Transactivation properties of c‐Myb are critically dependent on two SUMO‐1 acceptor sites that are conjugated in a PIASy enhanced manner

The transcription factor v‐Myb is a potent inducer of myeloid leukemias, and its cellular homologue c‐Myb plays a crucial role in the regulation of hematopoiesis. Recently, Bies and coworkers (Bies, J., Markus, J. & Wolff, L. (2002) J. Biol. Chem , 277 , 8999–9009) presented evidence that murine c‐Myb can be sumoylated under overexpression conditions in COS7 cells when cotransfected with FLAG‐tagged SUMO‐1. Here we provide independent evidence that human c‐Myb is also subject to SUMO‐1 conjugation under more physiological conditions as revealed by coimmunoprecipitation analysis of Jurkat cells and transfected CV‐1 cells. Analysis in an in vitro conjugation system showed that modification of the two sites K503 and K527 is interdependent. A two‐hybrid screening revealed that the SUMO‐1 conjugase Ubc9 is one of a few major Myb‐interacting proteins. The moderate basal level of sumoylation was greatly enhanced by cotransfection of PIASy, an E3 ligase for SUMO‐1. The functional consequence of abolishing sumoylation was enhanced activation both of a transiently transfected reporter gene and of a resident Myb‐target gene. When single and double mutants were compared, we found a clear correlation between reduction in sumoylation and increase in transcriptional activation.
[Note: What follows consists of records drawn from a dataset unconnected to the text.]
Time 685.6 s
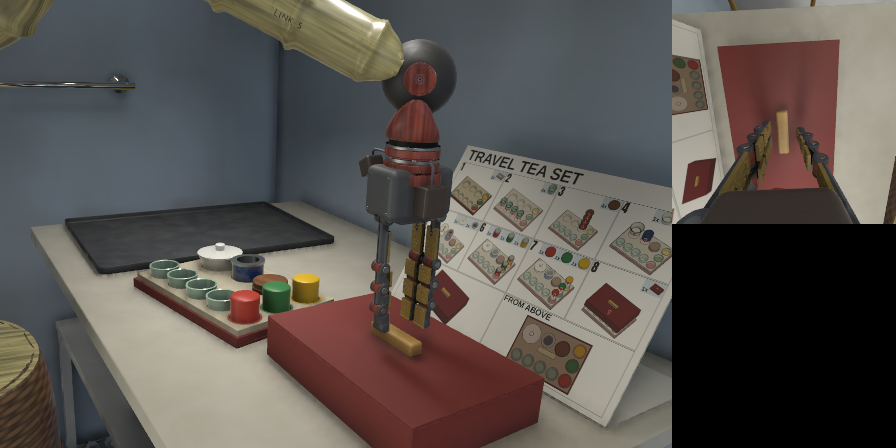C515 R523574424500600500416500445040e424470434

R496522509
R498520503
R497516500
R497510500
Enhancing sumoylation by contransfection of PIASy had a negative effect on both Myb‐induced and basal level reporter activation. Furthermore, PIASy caused a shift in nuclear distribution of c‐Myb towards the insoluble matrix fraction. We propose that the negative influence on transactivation properties by the negative regulatory domain region of c‐Myb depends on the sumoylation sites located here.